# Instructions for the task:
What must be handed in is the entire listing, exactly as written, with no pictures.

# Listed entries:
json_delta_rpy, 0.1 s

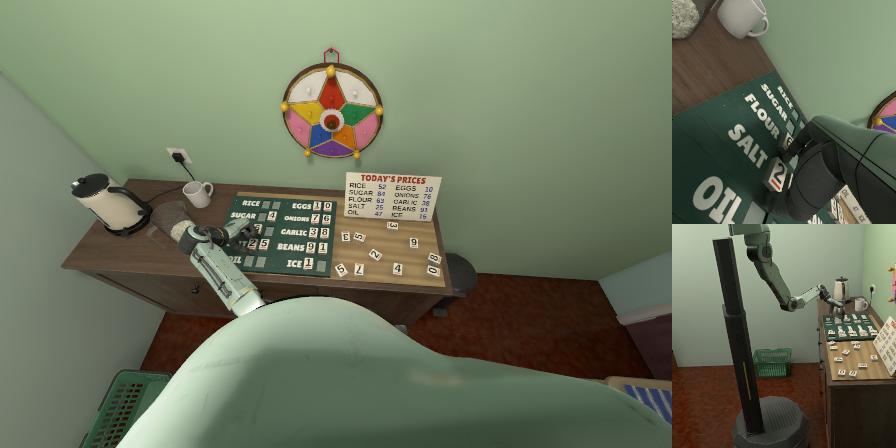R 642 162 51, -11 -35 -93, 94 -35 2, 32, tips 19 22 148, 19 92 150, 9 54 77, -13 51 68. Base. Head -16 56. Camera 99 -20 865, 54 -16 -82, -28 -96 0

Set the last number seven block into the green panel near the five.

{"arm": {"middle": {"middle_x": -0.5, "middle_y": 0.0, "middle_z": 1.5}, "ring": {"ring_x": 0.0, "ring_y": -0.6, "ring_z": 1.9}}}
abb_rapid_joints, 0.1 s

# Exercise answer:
json_delta_rpy, 0.1 s

R 642 162 51, -11 -35 -93, 94 -35 2, 32, tips 19 22 148, 19 92 150, 9 54 77, -13 51 68. Base. Head -16 56. Camera 99 -20 865, 54 -16 -82, -28 -96 0

Set the last number seven block into the green panel near the five.

{"arm": {"middle": {"middle_x": -0.5, "middle_y": 0.0, "middle_z": 1.5}, "ring": {"ring_x": 0.0, "ring_y": -0.6, "ring_z": 1.9}}}
abb_rapid_joints, 0.1 s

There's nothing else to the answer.